PyTorch implementation of an end-to-end Handwritten Text Recognition (HTR) system based on attention encoder-decoder networks

Overview

AttentionHTR

PyTorch implementation of an end-to-end Handwritten Text Recognition (HTR) system based on attention encoder-decoder networks. Scene Text Recognition (STR) benchmark model [1], trained on synthetic scene text images, is used to perform transfer learning from the STR domain to HTR. Different fine-tuning approaches are investigated using the multi-writer datasets: Imgur5K [2] and IAM [3].

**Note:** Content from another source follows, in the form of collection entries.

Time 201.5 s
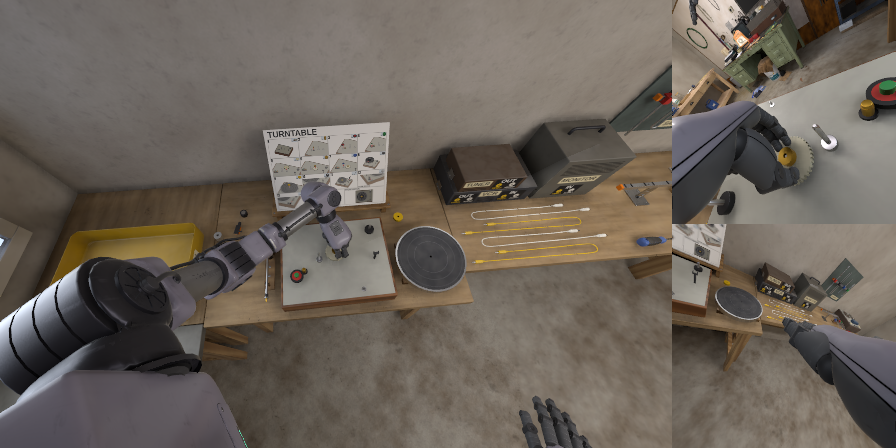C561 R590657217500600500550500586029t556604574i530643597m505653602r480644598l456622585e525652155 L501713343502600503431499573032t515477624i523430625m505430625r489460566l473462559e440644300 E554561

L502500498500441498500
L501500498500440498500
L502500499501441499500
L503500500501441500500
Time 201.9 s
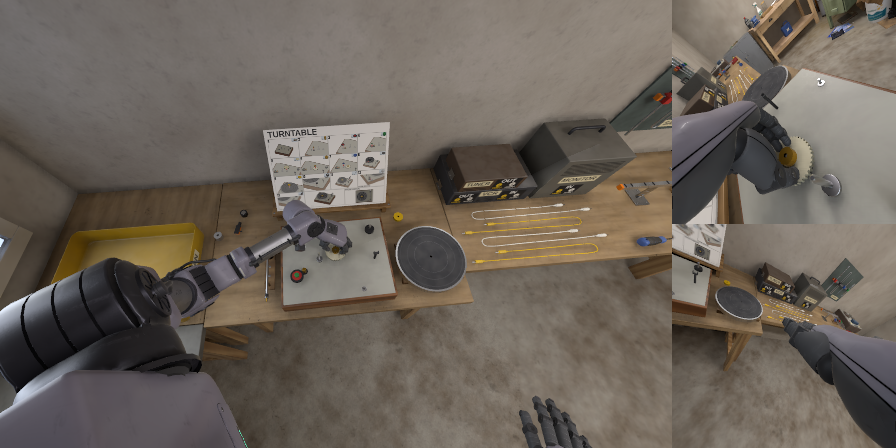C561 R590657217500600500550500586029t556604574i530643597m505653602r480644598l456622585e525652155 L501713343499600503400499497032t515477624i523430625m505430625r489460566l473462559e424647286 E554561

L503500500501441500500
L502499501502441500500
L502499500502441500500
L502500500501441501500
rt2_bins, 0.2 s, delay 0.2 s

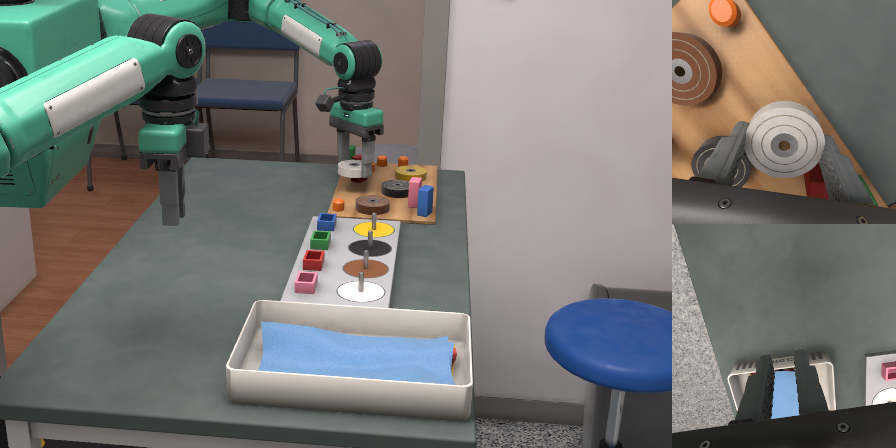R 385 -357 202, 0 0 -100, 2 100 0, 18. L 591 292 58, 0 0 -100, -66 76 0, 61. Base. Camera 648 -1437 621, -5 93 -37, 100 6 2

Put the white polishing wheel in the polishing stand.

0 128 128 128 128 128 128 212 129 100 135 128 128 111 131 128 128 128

For more details, refer to our paper at arXiv: https://arxiv.org/abs/2201.09390

Dependencies

This work was tested with Python 3.6.8, PyTorch 1.9.0, CUDA 11.5 and CentOS Linux release 7.9.2009 (Core). Create a new virtual environment and install all the necessary Python packages:

python3 -m venv attentionhtr-env
source attentionhtr-env/bin/activate
pip install --upgrade pip
python3 -m pip install -r AttentionHTR/requirements.txt

Content

Our pre-trained models

Download our pre-trained models from here. The names of the .pth files are explained in the table below. There are 6 models in total, 3 for each character set, corresponding to the dataset they perform best on.

Character set Imgur5K IAM Both datasets
Case-insensitive AttentionHTR-Imgur5K.pth AttentionHTR-IAM.pth AttentionHTR-General.pth
Case-sensitive AttentionHTR-Imgur5K-sensitive.pth AttentionHTR-IAM-sensitive.pth AttentionHTR-General-sensitive.pth

Print the character sets using the Python string module: string.printable[:36] for the case-insensitive and string.printable[:-6] for the case-sensitive character set.

Pre-trained STR benchmark models can be downloaded from here.

Demo

  • Download the AttentionHTR-General-sensitive.pth model and place it into /model/saved_models.

  • Directory /dataset-demo contains demo images. Go to /model and create an LMDB dataset from them with python3 create_lmdb_dataset.py --inputPath ../dataset-demo/ --gtFile ../dataset-demo/gt.txt --outputPath result/dataset-demo/. Note that under Windows you may need to tune the map_size parameter manually for the lmdb.open() function.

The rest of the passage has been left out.